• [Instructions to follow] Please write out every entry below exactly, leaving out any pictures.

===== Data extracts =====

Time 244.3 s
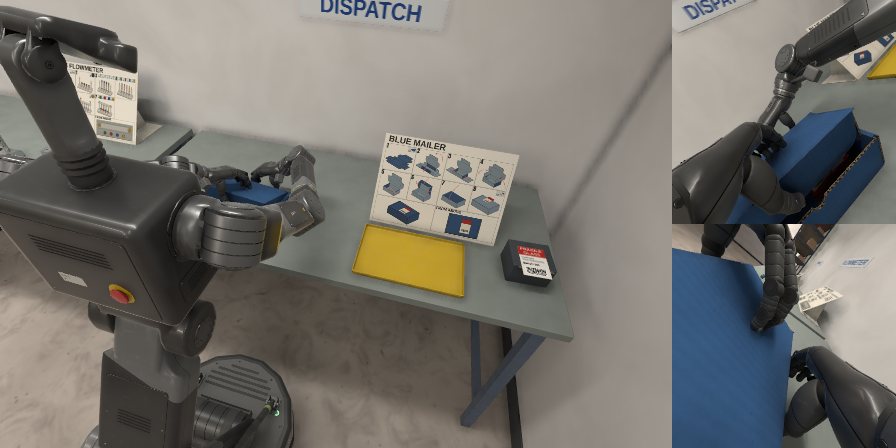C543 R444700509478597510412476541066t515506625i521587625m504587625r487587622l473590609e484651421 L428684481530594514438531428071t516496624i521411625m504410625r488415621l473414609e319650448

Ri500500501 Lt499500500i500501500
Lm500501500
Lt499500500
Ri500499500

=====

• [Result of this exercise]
Time 244.3 s
C543 R444700509478597510412476541066t515506625i521587625m504587625r487587622l473590609e484651421 L428684481530594514438531428071t516496624i521411625m504410625r488415621l473414609e319650448

Ri500500501 Lt499500500i500501500
Lm500501500
Lt499500500
Ri500499500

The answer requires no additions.